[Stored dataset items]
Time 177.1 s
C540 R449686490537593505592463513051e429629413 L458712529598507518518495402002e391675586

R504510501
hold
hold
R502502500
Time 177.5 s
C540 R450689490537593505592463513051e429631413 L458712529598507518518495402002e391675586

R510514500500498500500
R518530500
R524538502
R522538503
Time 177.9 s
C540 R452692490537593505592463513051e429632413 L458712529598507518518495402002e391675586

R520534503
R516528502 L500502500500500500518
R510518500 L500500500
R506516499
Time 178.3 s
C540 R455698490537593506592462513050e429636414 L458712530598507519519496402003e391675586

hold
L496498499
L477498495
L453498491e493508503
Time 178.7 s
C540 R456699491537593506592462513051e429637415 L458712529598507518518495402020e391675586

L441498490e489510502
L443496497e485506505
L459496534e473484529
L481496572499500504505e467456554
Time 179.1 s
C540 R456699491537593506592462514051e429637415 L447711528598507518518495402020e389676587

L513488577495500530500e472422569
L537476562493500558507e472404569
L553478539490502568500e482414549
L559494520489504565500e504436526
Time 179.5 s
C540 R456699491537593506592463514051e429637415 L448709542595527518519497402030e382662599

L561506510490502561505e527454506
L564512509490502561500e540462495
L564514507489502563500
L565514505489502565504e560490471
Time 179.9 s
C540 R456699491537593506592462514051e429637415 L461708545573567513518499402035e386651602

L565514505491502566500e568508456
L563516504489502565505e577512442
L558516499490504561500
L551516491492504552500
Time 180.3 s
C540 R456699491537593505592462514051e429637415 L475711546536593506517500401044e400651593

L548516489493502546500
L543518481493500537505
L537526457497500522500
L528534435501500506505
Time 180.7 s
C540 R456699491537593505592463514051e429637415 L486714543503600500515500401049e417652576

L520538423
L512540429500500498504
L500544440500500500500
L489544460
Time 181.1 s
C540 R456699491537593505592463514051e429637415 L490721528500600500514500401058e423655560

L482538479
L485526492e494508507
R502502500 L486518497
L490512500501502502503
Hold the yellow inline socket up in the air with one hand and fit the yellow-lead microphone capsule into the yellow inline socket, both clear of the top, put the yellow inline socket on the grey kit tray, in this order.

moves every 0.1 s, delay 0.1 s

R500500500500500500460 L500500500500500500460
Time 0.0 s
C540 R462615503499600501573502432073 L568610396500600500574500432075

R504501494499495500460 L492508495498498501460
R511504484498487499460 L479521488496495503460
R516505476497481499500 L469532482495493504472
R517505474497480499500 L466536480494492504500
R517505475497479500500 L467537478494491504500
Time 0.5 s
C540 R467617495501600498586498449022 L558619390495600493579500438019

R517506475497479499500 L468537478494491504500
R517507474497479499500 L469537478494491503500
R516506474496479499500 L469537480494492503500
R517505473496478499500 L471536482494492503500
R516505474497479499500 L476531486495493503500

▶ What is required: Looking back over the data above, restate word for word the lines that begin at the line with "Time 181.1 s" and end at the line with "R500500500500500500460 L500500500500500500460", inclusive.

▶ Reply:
Time 181.1 s
C540 R456699491537593505592463514051e429637415 L490721528500600500514500401058e423655560

L482538479
L485526492e494508507
R502502500 L486518497
L490512500501502502503
Hold the yellow inline socket up in the air with one hand and fit the yellow-lead microphone capsule into the yellow inline socket, both clear of the top, put the yellow inline socket on the grey kit tray, in this order.

moves every 0.1 s, delay 0.1 s

R500500500500500500460 L500500500500500500460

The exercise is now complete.